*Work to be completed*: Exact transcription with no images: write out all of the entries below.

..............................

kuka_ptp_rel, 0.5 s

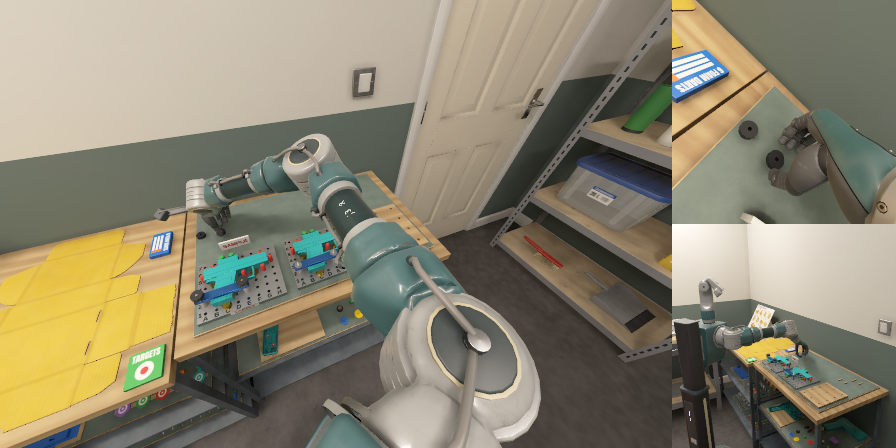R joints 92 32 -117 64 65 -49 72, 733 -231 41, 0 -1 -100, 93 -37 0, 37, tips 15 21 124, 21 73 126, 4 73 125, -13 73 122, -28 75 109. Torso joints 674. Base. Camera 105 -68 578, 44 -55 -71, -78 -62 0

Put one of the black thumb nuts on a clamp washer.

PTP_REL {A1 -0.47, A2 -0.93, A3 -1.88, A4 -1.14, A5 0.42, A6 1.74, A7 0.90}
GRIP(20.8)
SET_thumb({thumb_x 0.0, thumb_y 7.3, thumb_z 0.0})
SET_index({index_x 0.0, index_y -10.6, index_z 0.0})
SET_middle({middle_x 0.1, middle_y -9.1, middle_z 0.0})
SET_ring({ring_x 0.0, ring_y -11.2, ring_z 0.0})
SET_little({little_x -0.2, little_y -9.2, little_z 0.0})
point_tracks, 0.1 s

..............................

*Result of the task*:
kuka_ptp_rel, 0.5 s

R joints 92 32 -117 64 65 -49 72, 733 -231 41, 0 -1 -100, 93 -37 0, 37, tips 15 21 124, 21 73 126, 4 73 125, -13 73 122, -28 75 109. Torso joints 674. Base. Camera 105 -68 578, 44 -55 -71, -78 -62 0

Put one of the black thumb nuts on a clamp washer.

PTP_REL {A1 -0.47, A2 -0.93, A3 -1.88, A4 -1.14, A5 0.42, A6 1.74, A7 0.90}
GRIP(20.8)
SET_thumb({thumb_x 0.0, thumb_y 7.3, thumb_z 0.0})
SET_index({index_x 0.0, index_y -10.6, index_z 0.0})
SET_middle({middle_x 0.1, middle_y -9.1, middle_z 0.0})
SET_ring({ring_x 0.0, ring_y -11.2, ring_z 0.0})
SET_little({little_x -0.2, little_y -9.2, little_z 0.0})
point_tracks, 0.1 s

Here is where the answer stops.